I took a long drink from the glass. The milk tasted buttery smooth and so fresh—so farmy—that an image of a cow’s udder sprang to mind with creamy milk spurting from it. “I don’t know,” I said, putting the glass down as my stomach roiled. Then I looked into Herb’s kind eyes, hoping for a miracle, and asked, “Am I?”
“Shucks, lady. I sure don’t think so,” he said. “For one, I’ve never seen you before. And for two, that gown sure is a fancy number. People around these parts can’t afford a git-up like that. And even if they could, where would they wear it to? A harvesting get-together down at the town hall?”
He chuckled kindly at his own joke, and I smiled distractedly as the alarm bells in my head started to ring with renewed enthusiasm.
“Do you know your name?” Elaine asked in a delicate tone reserved for people in delicate states.
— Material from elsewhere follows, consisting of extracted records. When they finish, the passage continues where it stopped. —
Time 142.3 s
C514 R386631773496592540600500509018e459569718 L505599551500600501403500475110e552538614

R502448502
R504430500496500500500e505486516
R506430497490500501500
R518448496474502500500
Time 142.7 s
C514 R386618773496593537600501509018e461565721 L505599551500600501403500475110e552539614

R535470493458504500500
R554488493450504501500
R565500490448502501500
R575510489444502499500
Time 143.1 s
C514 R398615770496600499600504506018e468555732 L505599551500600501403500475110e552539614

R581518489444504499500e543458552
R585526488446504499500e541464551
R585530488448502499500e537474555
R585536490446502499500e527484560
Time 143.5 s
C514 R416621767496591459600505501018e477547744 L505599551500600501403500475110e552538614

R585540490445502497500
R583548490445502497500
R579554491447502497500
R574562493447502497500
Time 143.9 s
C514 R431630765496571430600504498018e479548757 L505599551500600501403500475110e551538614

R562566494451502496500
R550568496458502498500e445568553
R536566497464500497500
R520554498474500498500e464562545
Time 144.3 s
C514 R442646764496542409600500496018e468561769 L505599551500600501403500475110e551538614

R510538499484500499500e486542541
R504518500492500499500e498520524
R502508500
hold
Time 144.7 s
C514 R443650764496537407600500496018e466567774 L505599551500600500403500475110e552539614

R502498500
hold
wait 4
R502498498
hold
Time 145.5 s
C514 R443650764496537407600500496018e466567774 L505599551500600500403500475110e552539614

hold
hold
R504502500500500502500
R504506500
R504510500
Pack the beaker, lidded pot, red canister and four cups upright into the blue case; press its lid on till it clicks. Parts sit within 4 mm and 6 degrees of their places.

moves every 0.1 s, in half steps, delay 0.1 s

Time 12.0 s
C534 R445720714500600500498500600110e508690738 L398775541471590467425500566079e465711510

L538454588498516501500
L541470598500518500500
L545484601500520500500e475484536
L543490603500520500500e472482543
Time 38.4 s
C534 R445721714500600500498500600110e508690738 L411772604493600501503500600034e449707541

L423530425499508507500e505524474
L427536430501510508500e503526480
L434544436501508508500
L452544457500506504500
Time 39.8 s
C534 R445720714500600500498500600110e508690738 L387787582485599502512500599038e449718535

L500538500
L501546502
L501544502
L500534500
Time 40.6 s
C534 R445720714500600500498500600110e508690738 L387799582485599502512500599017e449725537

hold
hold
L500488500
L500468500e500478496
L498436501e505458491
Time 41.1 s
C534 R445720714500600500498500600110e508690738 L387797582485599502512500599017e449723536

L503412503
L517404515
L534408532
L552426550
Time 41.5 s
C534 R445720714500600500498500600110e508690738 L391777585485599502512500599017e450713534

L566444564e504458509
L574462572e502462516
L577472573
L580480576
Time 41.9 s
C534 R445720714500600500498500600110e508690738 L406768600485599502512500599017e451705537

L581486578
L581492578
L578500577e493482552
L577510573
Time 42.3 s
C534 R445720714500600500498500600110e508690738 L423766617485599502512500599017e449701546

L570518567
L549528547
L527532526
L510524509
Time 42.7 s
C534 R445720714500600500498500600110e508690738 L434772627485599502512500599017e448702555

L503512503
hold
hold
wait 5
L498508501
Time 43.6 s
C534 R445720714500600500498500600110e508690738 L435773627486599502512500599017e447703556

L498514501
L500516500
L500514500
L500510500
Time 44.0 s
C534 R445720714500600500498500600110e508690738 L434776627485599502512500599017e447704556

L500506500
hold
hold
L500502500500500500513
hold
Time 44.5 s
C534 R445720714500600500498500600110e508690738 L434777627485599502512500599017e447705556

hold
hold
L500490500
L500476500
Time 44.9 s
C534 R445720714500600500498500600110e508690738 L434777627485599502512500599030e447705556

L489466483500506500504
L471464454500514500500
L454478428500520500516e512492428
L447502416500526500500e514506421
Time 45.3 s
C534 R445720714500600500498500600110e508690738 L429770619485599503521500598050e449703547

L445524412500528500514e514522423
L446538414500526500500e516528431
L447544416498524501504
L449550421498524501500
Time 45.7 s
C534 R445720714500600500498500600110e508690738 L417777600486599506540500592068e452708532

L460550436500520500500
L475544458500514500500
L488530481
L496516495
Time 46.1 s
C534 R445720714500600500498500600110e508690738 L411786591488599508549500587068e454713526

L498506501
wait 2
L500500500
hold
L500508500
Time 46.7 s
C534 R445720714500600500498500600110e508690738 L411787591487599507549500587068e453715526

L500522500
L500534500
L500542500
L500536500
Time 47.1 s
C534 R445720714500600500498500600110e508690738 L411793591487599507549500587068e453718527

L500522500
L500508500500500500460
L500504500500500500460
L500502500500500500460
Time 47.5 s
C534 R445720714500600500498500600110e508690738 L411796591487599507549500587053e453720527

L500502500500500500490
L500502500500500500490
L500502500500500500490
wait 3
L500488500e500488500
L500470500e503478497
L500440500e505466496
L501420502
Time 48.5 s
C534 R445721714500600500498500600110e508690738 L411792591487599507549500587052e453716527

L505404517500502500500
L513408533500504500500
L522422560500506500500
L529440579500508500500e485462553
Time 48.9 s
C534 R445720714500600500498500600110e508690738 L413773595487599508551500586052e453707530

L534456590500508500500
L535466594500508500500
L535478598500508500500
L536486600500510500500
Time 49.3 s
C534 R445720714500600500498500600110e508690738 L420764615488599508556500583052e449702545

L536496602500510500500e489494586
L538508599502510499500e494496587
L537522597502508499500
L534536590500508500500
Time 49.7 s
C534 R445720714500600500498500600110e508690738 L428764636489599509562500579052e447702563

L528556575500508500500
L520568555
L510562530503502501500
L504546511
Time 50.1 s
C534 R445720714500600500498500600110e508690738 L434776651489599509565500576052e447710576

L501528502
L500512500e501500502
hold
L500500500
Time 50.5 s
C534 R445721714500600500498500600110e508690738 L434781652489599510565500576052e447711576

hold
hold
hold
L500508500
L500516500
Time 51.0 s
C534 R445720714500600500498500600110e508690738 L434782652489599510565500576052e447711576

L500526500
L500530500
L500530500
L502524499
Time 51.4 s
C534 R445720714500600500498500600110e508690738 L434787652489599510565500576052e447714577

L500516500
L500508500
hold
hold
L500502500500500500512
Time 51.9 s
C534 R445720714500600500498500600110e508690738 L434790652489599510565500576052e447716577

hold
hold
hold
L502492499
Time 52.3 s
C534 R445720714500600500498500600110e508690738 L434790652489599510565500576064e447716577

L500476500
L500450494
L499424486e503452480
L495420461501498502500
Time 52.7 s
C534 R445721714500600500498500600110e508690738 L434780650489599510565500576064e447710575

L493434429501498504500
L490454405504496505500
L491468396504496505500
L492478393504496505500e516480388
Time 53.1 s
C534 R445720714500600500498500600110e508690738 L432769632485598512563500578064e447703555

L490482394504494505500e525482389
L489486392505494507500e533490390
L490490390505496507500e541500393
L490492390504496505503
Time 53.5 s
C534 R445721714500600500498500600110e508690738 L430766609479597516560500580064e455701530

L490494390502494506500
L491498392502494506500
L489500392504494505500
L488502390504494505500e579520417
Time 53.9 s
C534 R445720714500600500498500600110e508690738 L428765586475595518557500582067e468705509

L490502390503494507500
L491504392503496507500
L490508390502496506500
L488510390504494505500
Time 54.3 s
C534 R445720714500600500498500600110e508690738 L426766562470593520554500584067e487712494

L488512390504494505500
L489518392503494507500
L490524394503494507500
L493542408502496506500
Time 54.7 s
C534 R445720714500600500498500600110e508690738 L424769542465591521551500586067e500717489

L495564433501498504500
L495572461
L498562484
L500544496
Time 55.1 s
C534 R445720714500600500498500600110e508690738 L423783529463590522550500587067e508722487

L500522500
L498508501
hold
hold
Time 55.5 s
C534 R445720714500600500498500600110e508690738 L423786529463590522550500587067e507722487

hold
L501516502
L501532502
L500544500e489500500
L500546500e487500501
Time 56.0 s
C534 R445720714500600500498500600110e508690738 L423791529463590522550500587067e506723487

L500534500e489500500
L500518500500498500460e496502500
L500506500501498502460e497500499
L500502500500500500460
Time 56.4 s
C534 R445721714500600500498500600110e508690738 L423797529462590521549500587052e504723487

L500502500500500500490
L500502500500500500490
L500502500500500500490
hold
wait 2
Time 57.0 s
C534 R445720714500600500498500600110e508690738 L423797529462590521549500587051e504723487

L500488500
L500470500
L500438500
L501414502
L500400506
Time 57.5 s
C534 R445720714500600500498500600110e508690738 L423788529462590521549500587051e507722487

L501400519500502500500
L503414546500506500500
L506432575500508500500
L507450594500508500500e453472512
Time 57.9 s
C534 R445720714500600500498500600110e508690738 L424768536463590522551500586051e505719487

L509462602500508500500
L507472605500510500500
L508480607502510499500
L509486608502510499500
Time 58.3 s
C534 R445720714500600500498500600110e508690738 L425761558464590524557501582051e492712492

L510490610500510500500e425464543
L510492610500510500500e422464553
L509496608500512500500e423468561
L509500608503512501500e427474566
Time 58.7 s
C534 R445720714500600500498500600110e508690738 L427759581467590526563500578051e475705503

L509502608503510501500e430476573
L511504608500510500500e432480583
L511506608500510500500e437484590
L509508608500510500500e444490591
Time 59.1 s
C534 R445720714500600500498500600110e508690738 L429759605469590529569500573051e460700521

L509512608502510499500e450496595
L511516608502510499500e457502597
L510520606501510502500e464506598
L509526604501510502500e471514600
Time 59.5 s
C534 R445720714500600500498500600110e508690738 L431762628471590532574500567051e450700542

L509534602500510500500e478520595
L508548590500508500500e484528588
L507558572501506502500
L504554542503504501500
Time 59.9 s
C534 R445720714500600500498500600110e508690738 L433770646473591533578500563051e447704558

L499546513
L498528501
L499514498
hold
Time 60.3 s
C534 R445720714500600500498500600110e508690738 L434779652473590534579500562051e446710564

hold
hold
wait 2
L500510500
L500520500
I looked away, probing the blank contents of my gray matter, praying desperately that a name would float to the surface, anything that would anchor me to an actual person with an actual name and an actual identity. But again my demand for information was met with frightening silence. Edith? I wondered, trying on different names. No that didn’t fit. Madeline? Too fancy. Jennifer? Too common. Elizabeth? Nice name, but it wasn’t mine. “I really don’t know,” I said at last.
“What about Emerald,” Herb said. “That’s the color of your eyes.”
I nodded absentmindedly. It wasn’t my name, but it would do.
“I think we ought to get her over to the hospital, Herb. They’ll be able to help better’n we can.”
There were doctors at the hospital, most likely doctors skilled with brain traumas, doctors who could help me. “That sounds like a great idea,” I replied and started to struggle up to standing. “Thank you.”